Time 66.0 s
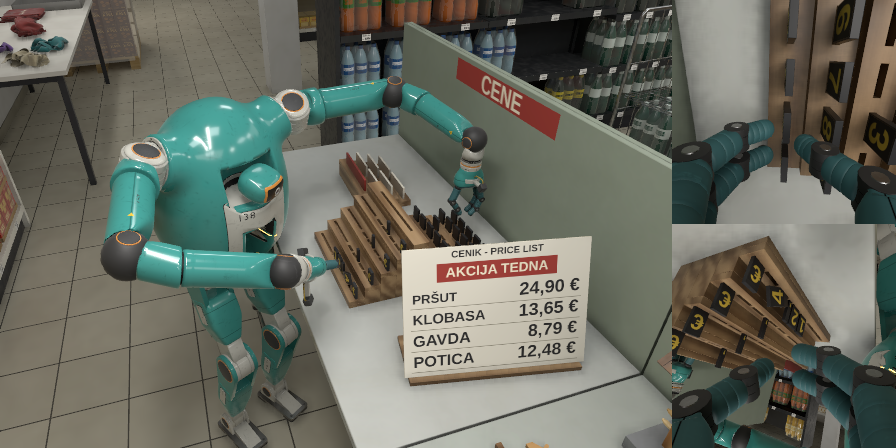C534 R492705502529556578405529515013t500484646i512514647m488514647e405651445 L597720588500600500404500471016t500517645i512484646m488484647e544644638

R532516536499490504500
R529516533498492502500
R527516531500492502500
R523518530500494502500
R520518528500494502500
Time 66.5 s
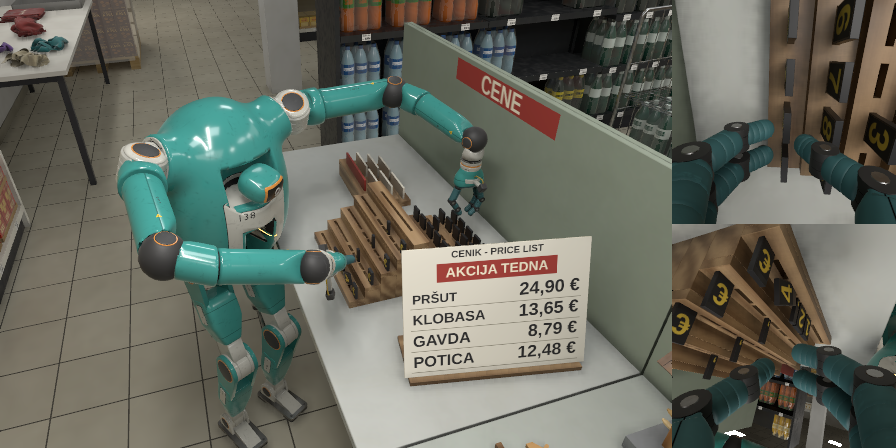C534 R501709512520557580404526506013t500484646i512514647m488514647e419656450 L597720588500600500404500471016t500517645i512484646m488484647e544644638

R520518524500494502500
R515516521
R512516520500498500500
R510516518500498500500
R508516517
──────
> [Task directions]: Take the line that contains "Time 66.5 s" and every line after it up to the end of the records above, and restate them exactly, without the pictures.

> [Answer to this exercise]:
Time 66.5 s
C534 R501709512520557580404526506013t500484646i512514647m488514647e419656450 L597720588500600500404500471016t500517645i512484646m488484647e544644638

R520518524500494502500
R515516521
R512516520500498500500
R510516518500498500500
R508516517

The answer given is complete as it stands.